In light of high-level meetings regarding the financial state of the sugar industry, workers were finally paid but only after information surfaced that several categories of employees had not been paid for their services for about two weeks.
At Tuesday’s Cabinet meeting, the Guyana Sugar Corporation’s (GuySuCo) request for urgent monies was granted which paved the way for workers across the estates to receive their salaries.This publication was told that workers at Uitvlugt and at Wales received their weekly salaries by Wednesday afternoon.
The disbursements for workers at Wales followed a nearly three-hour meeting at that entity on Wednesday morning where workers, in some tense moments, had demanded to know why they weren’t paid up to that point. Many workers had earlier contended that their dwindling finances were affecting their ability to feed and send their children to school and to meet other financial needs. This publication was made aware that the lack of finances during the period also hit the village economy.
It was reported in the media that the industry’s “cash-strapped” status was directly impacting workers. Workers across the industry were turning up at the various estates only to be told that there was no money available to pay them.
Workers still attached at the downsized Wales Sugar Estate had been called to a meeting on Monday, where they were informed of the industry’s financial state. When workers inquired as to when they will be receiving payments, officials at Wales were, at that time, reportedly reluctant to commit to a date but said that as soon as finances are available, the sugar workers would be paid.

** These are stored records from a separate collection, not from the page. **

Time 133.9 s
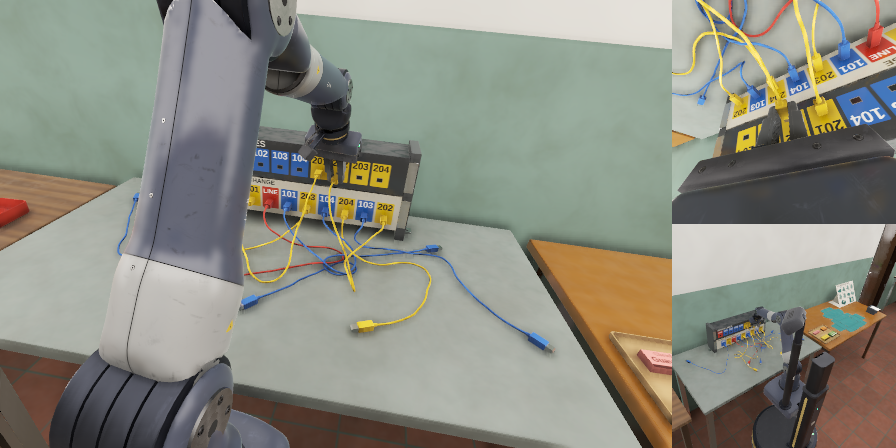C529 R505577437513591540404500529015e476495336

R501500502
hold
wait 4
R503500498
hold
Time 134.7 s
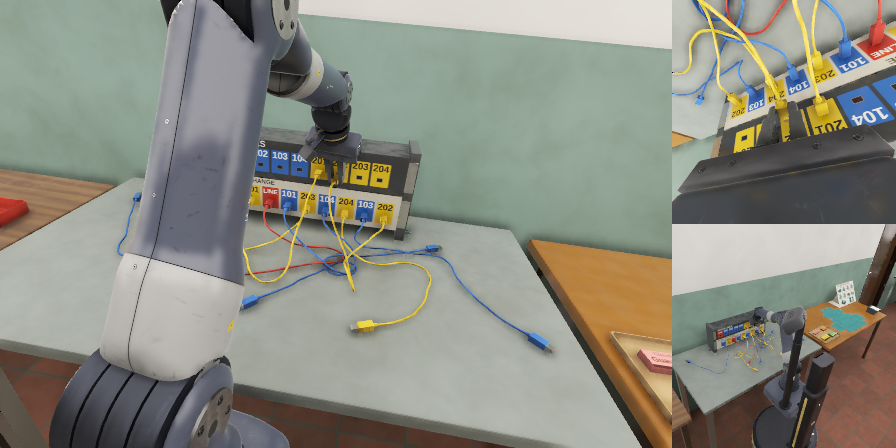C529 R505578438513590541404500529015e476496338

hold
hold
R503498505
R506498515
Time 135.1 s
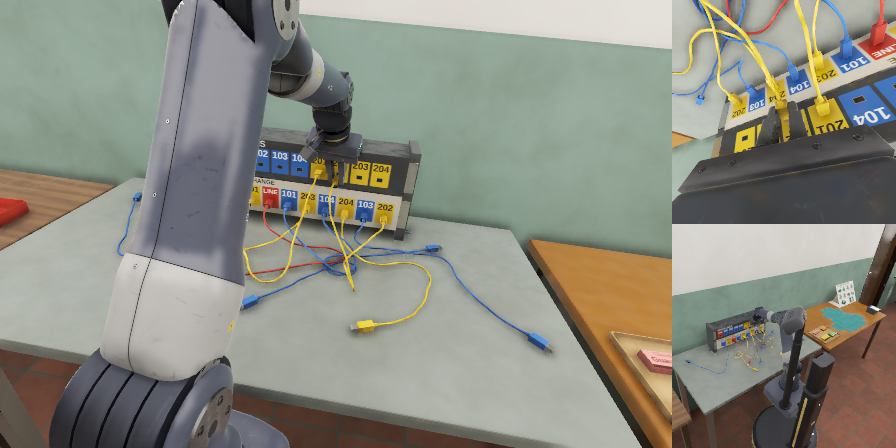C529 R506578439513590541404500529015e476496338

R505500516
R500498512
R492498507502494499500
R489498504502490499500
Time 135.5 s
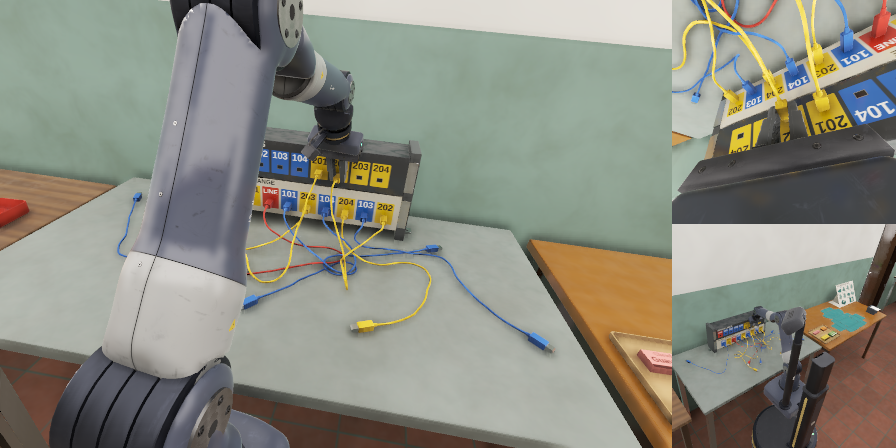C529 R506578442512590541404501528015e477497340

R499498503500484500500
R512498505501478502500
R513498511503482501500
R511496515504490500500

On Monday, Prime Minister Moses Nagamootoo along with GuySuCo’s Chairman of the Board of Directors, Clive Thomas and Chief Executive Officer, Errol Hanoman, met to discuss “urgent cash flow relative to wages, salaries and other payments at GuySuCo.”
GuySuCo had revealed that at the high-level meeting, it was agreed on the steps to be taken to ensure the employees are paid for services provided to the Corporation for the past week. GuySuCo had disclosed that the Chairman and the CEO were “given assurances that the matter is being given the utmost consideration by the Government and the Corporation.”

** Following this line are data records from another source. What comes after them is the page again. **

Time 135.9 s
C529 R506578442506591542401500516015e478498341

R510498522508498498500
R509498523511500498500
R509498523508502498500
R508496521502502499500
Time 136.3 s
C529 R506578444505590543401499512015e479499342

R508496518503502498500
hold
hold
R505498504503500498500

At present, the Guyana Sugar Corporation employs close to 17,000 people but it has been estimated that its planned downsizing could directly affect the livelihoods of some 10,000 sugar workers and thousands more via their family members and communities that depend on the sugar industry.
Government has long contended that the necessary measures to re-organise sugar must be implemented for it to be sustained and the Wales Estate was the first entity to be closed under the policy decision which was met with much criticism and protests.